Reduce precision of output tables
diff --git a/qcmsint.h b/qcmsint.h
index b2e7bf6..217b651 100644
--- a/qcmsint.h
+++ b/qcmsint.h
@@ -1,13 +1,20 @@
 #include "qcms.h"
 #include "qcmstypes.h"
 
-/* used as a 16bit lookup table for the output transformation.
+/* used as a lookup table for the output transformation.
  * we refcount them so we only need to have one around per output
  * profile, instead of duplicating them per transform */
 struct precache_output
 {
 	int ref_count;
-	uint8_t data[65535];
+	/* We previously used a count of 65536 here but that seems like more
+	 * precision than we actually need.  By reducing the size we can
+	 * improve startup performance and reduce memory usage.
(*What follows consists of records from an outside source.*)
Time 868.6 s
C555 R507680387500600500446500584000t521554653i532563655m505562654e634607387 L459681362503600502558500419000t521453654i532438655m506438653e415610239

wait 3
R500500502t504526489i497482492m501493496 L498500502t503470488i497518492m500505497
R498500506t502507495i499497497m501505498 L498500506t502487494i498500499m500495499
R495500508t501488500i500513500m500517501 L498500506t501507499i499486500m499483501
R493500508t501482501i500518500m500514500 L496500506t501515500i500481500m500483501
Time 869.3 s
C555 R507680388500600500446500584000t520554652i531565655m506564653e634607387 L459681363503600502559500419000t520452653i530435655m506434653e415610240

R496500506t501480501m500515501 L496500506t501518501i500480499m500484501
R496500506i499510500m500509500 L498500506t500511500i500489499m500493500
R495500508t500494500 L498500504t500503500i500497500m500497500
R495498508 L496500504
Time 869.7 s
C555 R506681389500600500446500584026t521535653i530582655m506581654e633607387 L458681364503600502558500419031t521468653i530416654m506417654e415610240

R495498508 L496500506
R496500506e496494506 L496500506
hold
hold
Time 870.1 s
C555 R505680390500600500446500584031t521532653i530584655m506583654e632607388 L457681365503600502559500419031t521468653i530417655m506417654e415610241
ColorSync on
+	 * 10.5 uses 4097 which is perhaps because they use a fixed point
+	 * representation where 1. is represented by 0x1000. */
+#define PRECACHE_OUTPUT_SIZE 8192
+#define PRECACHE_OUTPUT_MAX (PRECACHE_OUTPUT_SIZE-1)
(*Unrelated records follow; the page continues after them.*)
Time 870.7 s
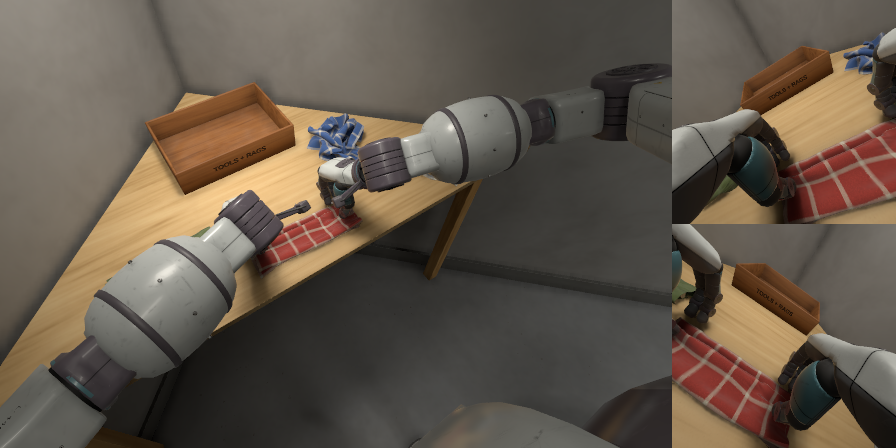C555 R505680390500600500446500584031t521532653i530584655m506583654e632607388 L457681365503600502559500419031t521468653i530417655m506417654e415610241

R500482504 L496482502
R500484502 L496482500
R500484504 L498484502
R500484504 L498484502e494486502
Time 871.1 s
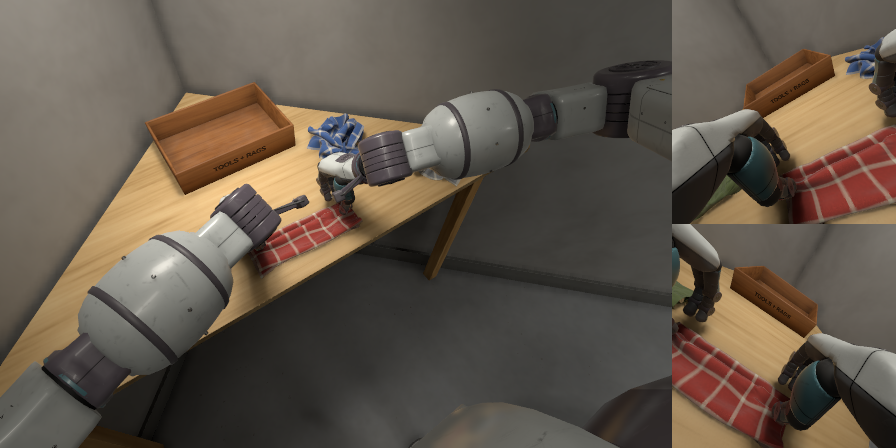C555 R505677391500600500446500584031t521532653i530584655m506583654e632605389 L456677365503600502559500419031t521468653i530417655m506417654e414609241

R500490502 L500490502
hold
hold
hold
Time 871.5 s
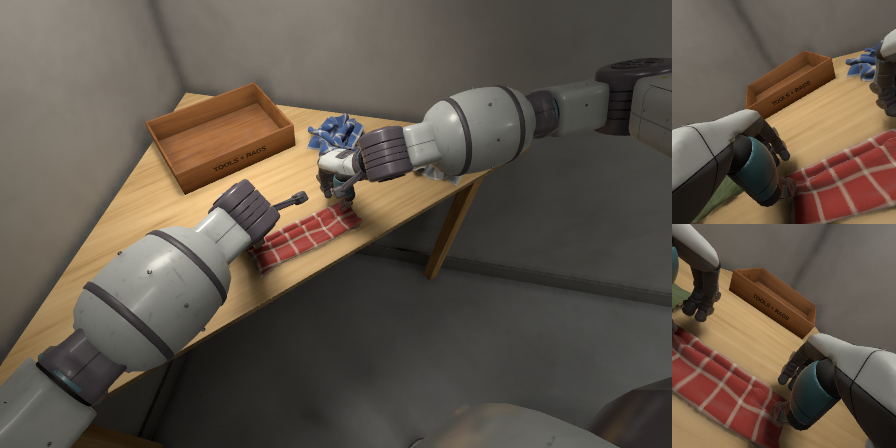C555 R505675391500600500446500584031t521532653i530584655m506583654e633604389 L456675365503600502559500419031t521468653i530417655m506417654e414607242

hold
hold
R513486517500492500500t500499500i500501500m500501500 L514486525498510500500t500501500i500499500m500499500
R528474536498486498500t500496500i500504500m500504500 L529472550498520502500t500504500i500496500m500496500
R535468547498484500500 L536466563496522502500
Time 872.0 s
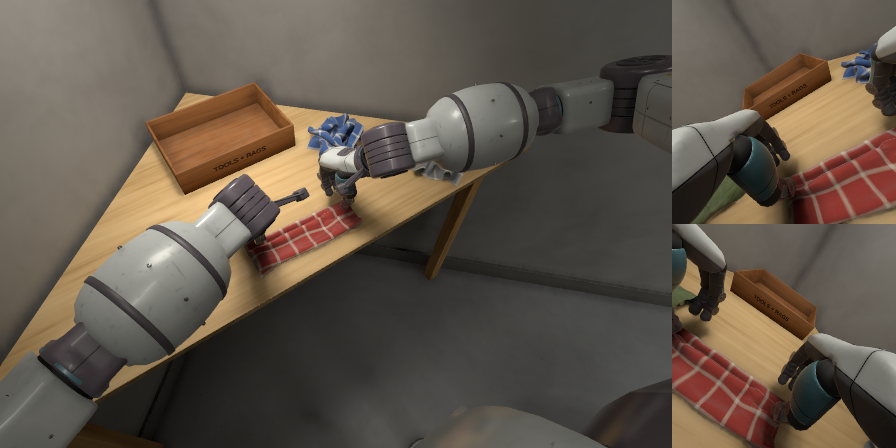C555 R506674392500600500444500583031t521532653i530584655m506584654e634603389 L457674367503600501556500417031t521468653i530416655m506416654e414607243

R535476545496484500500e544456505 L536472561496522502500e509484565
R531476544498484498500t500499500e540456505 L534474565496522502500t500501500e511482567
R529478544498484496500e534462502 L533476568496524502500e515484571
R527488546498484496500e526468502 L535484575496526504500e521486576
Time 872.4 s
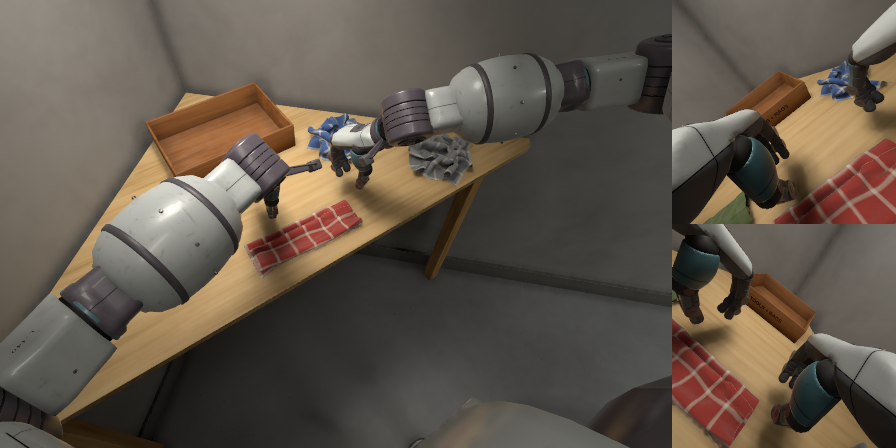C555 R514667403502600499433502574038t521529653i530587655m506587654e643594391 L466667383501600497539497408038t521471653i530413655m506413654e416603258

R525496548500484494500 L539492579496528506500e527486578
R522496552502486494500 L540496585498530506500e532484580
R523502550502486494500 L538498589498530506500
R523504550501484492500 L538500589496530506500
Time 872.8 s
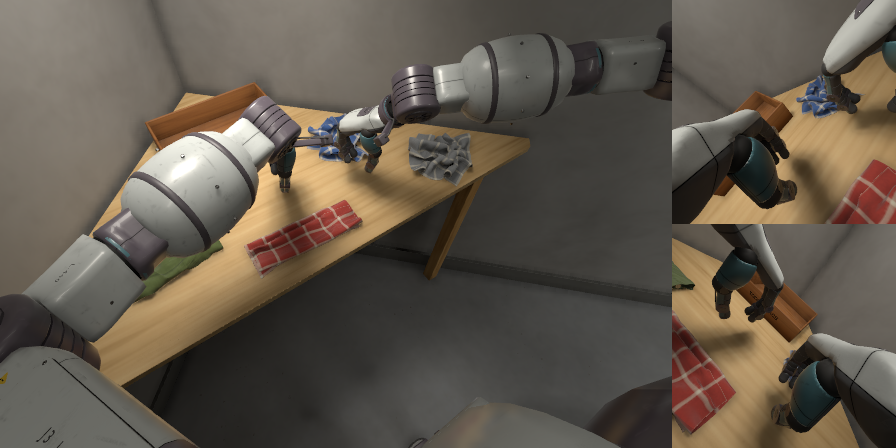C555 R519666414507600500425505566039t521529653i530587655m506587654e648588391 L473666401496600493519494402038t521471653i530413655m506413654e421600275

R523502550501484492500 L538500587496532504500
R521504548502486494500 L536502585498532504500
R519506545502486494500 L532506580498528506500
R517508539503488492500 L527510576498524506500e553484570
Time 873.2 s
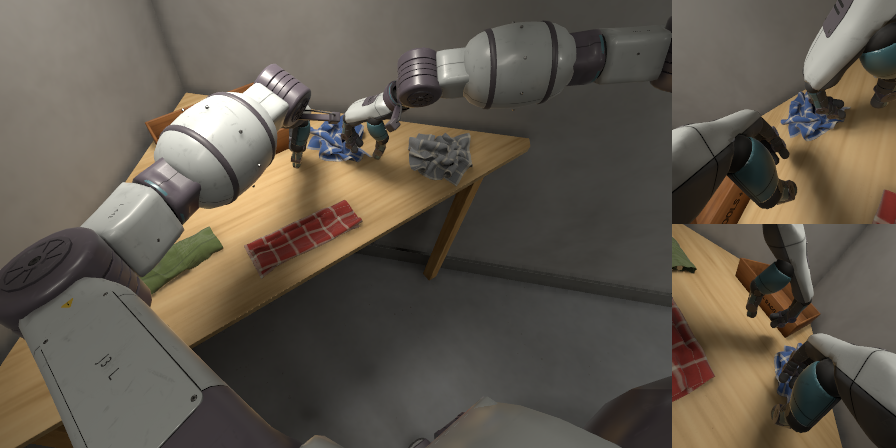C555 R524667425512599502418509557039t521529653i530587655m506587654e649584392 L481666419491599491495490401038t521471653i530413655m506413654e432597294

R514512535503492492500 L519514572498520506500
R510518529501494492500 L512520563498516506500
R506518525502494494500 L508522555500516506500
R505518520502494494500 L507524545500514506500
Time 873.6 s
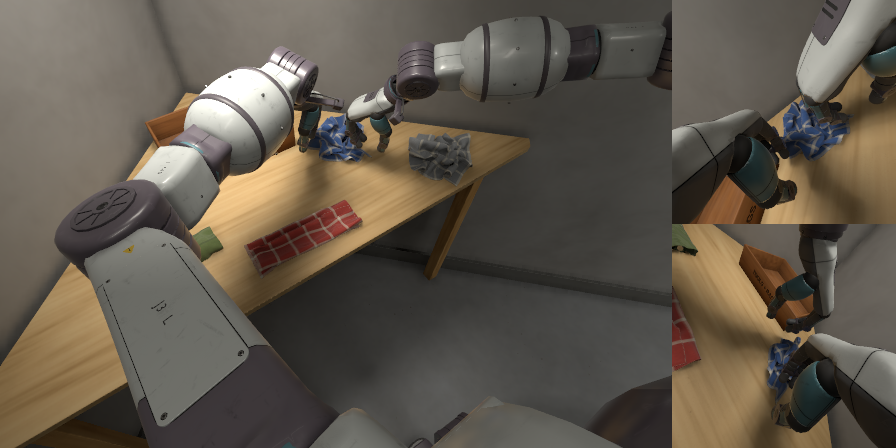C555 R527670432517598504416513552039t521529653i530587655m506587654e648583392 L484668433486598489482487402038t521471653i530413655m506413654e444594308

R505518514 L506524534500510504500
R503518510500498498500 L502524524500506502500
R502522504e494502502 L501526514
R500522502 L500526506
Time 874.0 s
+	uint8_t data[PRECACHE_OUTPUT_SIZE];
 };
 
 #ifdef _MSC_VER
diff --git a/transform-sse1.c b/transform-sse1.c
index 59affa7..00707ca 100644
--- a/transform-sse1.c
+++ b/transform-sse1.c
@@ -3,8 +3,8 @@
 #include "qcmsint.h"
 
 /* pre-shuffled: just load these into XMM reg instead of load-scalar/shufps sequence */
-#define FLOATSCALE  65536.0f
-#define CLAMPMAXVAL ( ((float) (65536 - 1)) / 65536.0f )
+#define FLOATSCALE  (float)(PRECACHE_OUTPUT_SIZE)
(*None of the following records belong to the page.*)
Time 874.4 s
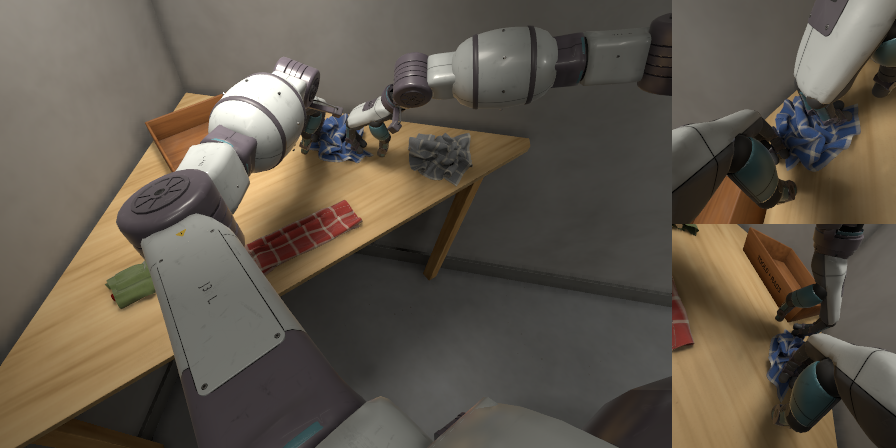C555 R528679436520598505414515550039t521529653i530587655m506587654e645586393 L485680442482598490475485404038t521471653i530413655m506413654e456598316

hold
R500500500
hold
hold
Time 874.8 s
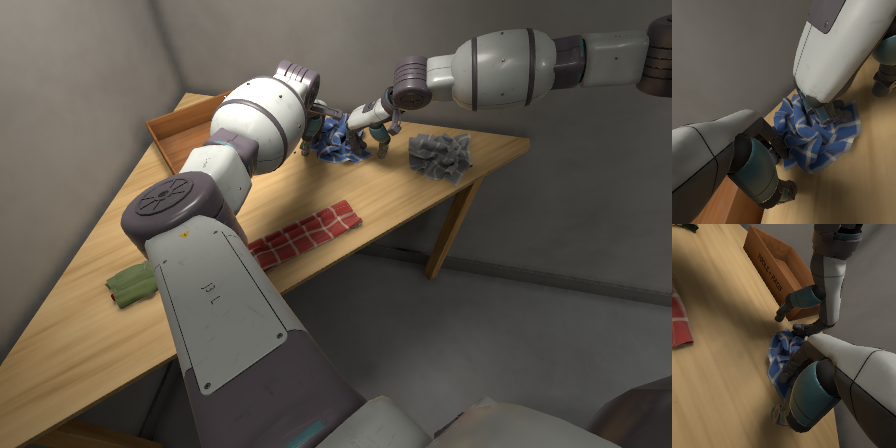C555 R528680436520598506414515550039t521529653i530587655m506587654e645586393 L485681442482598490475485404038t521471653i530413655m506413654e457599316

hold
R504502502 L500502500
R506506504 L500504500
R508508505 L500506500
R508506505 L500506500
+#define CLAMPMAXVAL ( ((float) (PRECACHE_OUTPUT_SIZE - 1)) / PRECACHE_OUTPUT_SIZE )
 static const ALIGN float floatScaleX4[4] =
     { FLOATSCALE, FLOATSCALE, FLOATSCALE, FLOATSCALE};
 static const ALIGN float clampMaxValueX4[4] =
diff --git a/transform-sse2.c b/transform-sse2.c
index 208b4d9..f6e1674 100644
--- a/transform-sse2.c
+++ b/transform-sse2.c
@@ -3,8 +3,8 @@
 #include "qcmsint.h"
 
 /* pre-shuffled: just load these into XMM reg instead of load-scalar/shufps sequence */
-#define FLOATSCALE  65536.0f
-#define CLAMPMAXVAL ( ((float) (65536 - 1)) / 65536.0f )
+#define FLOATSCALE  (float)(PRECACHE_OUTPUT_SIZE)
+#define CLAMPMAXVAL ( ((float) (PRECACHE_OUTPUT_SIZE - 1)) / PRECACHE_OUTPUT_SIZE )
 static const ALIGN float floatScaleX4[4] =
     { FLOATSCALE, FLOATSCALE, FLOATSCALE, FLOATSCALE};
 static const ALIGN float clampMaxValueX4[4] =
diff --git a/transform.c b/transform.c
index 027139a..d218aa1 100644
--- a/transform.c
+++ b/transform.c
@@ -38,7 +38,7 @@
 float lut_interp_linear(double value, uint16_t *table, int length)
 {
 	int upper, lower;
-	value = value * (length - 1);
+	value = value * (length - 1); // scale to length of the array
 	upper = ceil(value);
 	lower = floor(value);
 	//XXX: can we be more performant here?
@@ -50,16 +50,61 @@
 /* same as above but takes and returns a uint16_t value representing a range from 0..1 */
 uint16_t lut_interp_linear16(uint16_t input_value, uint16_t *table, int length)
 {
+	/* Start scaling input_value to the length of the array: 65535*(length-1).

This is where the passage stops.